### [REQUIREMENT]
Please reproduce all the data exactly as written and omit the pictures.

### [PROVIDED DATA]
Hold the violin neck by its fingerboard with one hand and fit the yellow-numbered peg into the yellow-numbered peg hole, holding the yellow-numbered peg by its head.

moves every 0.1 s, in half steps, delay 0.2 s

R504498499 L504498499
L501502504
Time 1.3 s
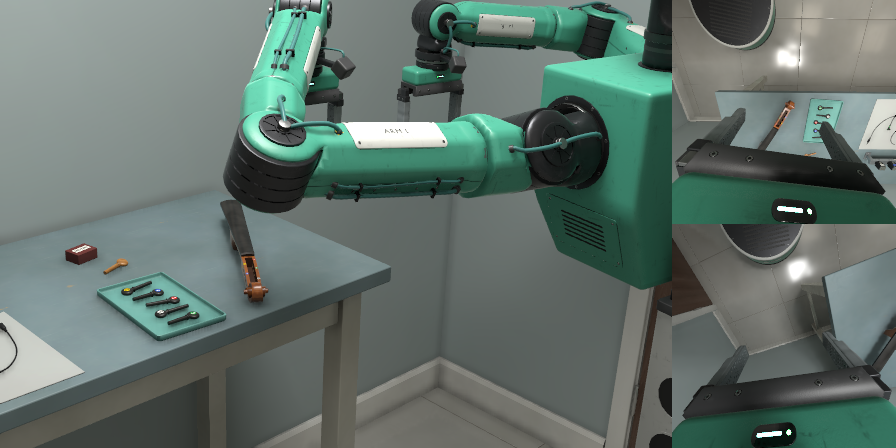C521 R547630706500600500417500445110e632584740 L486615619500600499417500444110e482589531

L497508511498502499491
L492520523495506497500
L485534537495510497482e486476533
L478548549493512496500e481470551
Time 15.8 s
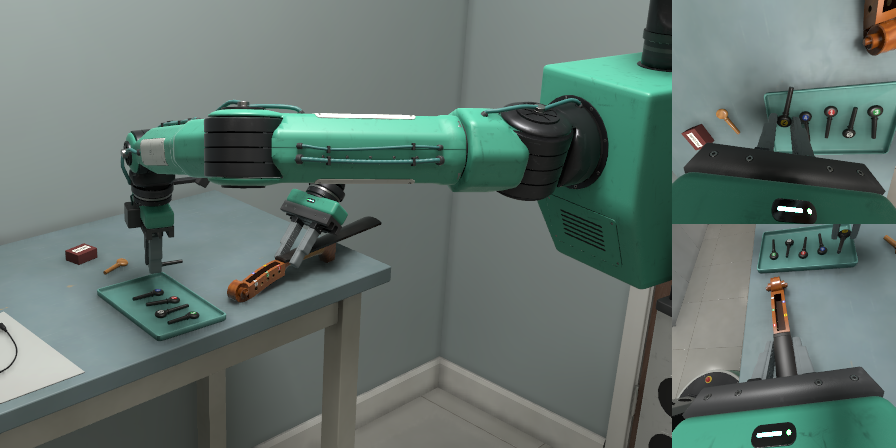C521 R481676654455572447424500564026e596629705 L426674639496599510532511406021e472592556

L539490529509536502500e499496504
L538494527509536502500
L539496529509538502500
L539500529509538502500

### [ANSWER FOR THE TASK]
Hold the violin neck by its fingerboard with one hand and fit the yellow-numbered peg into the yellow-numbered peg hole, holding the yellow-numbered peg by its head.

moves every 0.1 s, in half steps, delay 0.2 s

R504498499 L504498499
L501502504
Time 1.3 s
C521 R547630706500600500417500445110e632584740 L486615619500600499417500444110e482589531

L497508511498502499491
L492520523495506497500
L485534537495510497482e486476533
L478548549493512496500e481470551
Time 15.8 s
C521 R481676654455572447424500564026e596629705 L426674639496599510532511406021e472592556

L539490529509536502500e499496504
L538494527509536502500
L539496529509538502500
L539500529509538502500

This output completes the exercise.